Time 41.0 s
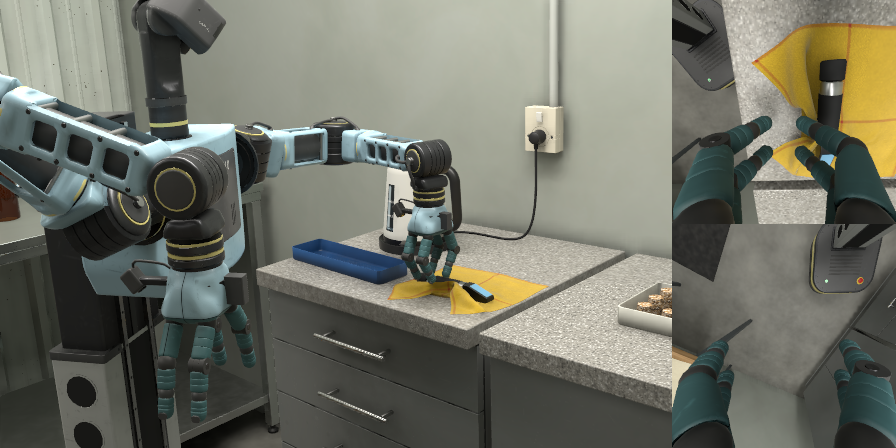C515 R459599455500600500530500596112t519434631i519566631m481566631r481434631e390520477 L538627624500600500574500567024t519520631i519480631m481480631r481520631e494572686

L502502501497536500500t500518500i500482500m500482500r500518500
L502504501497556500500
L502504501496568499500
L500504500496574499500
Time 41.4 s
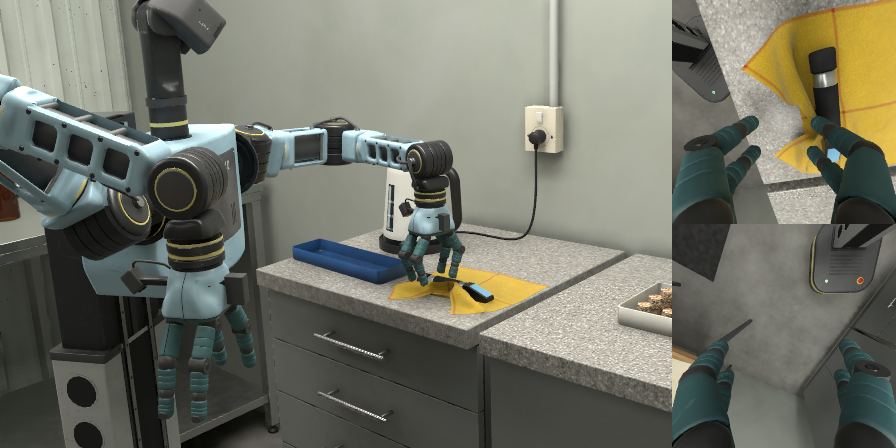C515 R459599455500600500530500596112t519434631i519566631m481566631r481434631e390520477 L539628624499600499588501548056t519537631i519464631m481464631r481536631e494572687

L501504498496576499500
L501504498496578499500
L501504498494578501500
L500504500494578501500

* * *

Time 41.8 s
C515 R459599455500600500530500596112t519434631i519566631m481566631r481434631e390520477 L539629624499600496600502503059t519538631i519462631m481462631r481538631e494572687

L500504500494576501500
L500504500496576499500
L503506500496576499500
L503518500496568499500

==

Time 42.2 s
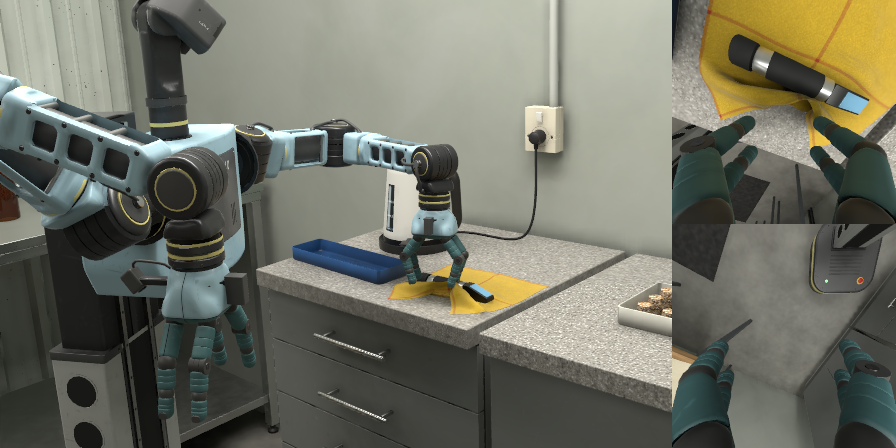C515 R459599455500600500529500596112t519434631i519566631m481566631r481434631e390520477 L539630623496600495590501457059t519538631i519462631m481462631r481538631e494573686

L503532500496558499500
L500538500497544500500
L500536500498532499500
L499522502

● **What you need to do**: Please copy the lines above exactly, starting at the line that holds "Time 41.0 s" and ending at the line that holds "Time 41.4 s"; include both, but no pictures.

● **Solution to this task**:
Time 41.0 s
C515 R459599455500600500530500596112t519434631i519566631m481566631r481434631e390520477 L538627624500600500574500567024t519520631i519480631m481480631r481520631e494572686

L502502501497536500500t500518500i500482500m500482500r500518500
L502504501497556500500
L502504501496568499500
L500504500496574499500
Time 41.4 s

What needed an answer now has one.